Vanandza menyebutkan, informasi yang diterima pihaknya menunjukkan bahwa para pedagang Pasar Subuh tidak merasa siap dengan rencana relokasi ke Pasar Pm. Noor. Selain lokasi yang dianggap terlalu jauh, fasilitas pasar pengganti dinilai tidak representatif untuk aktivitas jual beli subuh hari.
“Banyak pedagang mengaku khawatir karena jika dipindah ke lokasi baru, mereka harus bersaing dengan pedagang lama yang sudah lebih dulu eksis. Ini menimbulkan ketidakpastian ekonomi bagi mereka,” ujarnya.
Dalam pandangan Vanandza, pendekatan yang dilakukan Pemkot saat ini terkesan sepihak dan minim dialog. Ia meminta agar Pemkot tidak hanya fokus pada eksekusi, tapi juga mendengarkan suara masyarakat.
“Kita harus manusiawi. Pedagang itu bukan objek, mereka punya keluarga, punya penghidupan yang harus dijaga. Jangan sampai penertiban malah mematikan usaha mereka,” tegasnya.
Untuk itu, DPRD Kota Samarinda berencana memanggil Dinas Pasar dan Perdagangan, Satpol PP, serta instansi terkait lainnya untuk duduk bersama para pedagang dan mencari solusi terbaik.
“Kami ingin ada musyawarah. Jika semua pihak duduk bersama dan sepakat, saya yakin pedagang tidak akan keberatan, bahkan mereka akan membongkar sendiri lapaknya,” ujar Vanandza.

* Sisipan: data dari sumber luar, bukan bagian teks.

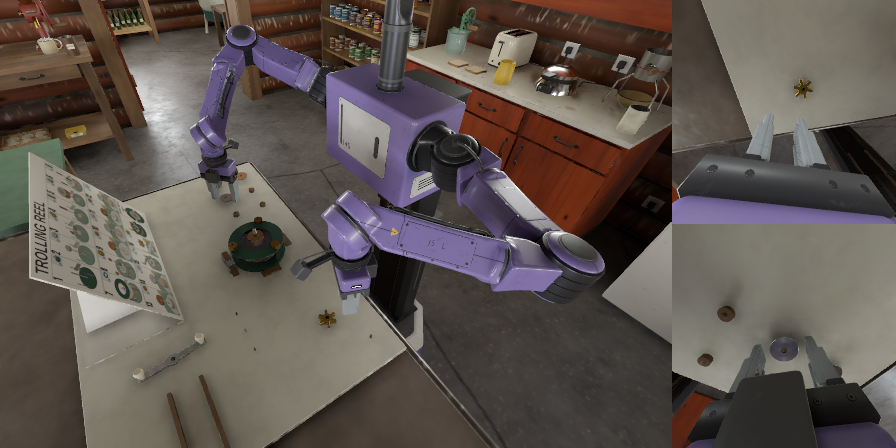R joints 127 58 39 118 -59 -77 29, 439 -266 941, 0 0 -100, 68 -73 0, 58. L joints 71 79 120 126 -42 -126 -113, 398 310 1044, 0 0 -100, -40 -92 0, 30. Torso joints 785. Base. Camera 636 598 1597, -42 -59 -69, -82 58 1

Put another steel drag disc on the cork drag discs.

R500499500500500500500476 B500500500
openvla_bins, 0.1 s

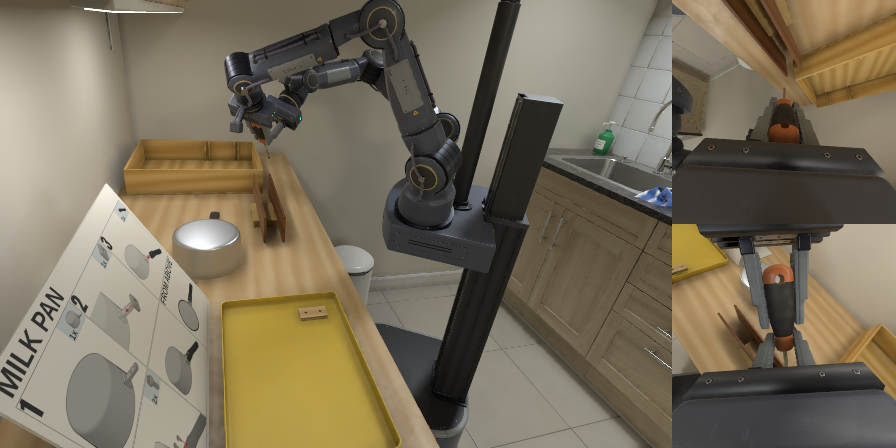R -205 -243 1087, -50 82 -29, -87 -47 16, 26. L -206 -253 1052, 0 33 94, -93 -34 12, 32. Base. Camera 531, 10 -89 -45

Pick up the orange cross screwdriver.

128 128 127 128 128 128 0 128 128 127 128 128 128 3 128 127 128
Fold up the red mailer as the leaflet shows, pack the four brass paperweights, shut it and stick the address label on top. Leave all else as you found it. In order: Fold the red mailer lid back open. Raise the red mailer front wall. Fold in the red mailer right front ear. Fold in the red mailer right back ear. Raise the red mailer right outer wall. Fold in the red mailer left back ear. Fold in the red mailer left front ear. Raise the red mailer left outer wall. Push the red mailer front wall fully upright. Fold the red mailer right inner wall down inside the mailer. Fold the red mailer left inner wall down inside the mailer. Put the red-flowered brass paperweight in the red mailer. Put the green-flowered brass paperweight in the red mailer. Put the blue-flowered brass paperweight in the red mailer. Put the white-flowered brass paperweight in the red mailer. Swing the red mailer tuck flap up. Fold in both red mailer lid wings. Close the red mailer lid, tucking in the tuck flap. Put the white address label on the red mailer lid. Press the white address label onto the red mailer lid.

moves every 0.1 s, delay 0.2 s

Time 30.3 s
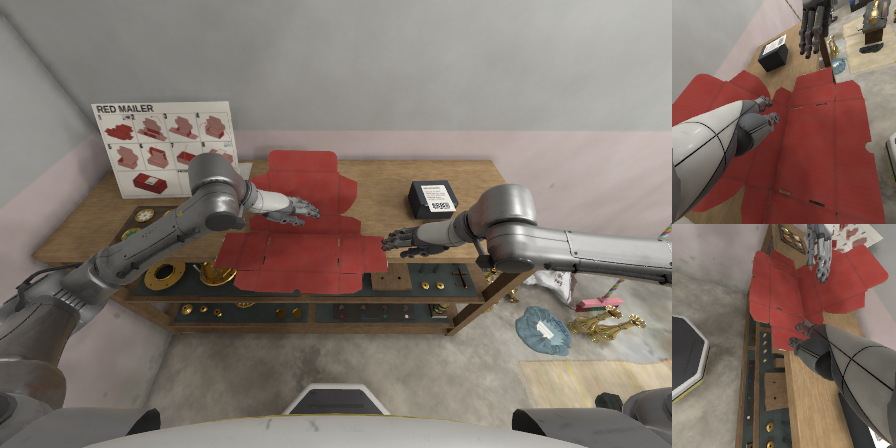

Lebih jauh, Vanandza berharap Pemkot Samarinda lebih membuka ruang partisipasi publik dalam setiap kebijakan, terutama yang berdampak langsung pada masyarakat kecil.
“Intinya, kami hanya meminta penundaan. Bukan karena tidak mendukung ketertiban kota, tapi karena ingin semua proses berjalan dengan adil, transparan, dan manusiawi,” tutupnya. (ADV/DPRD Samarinda)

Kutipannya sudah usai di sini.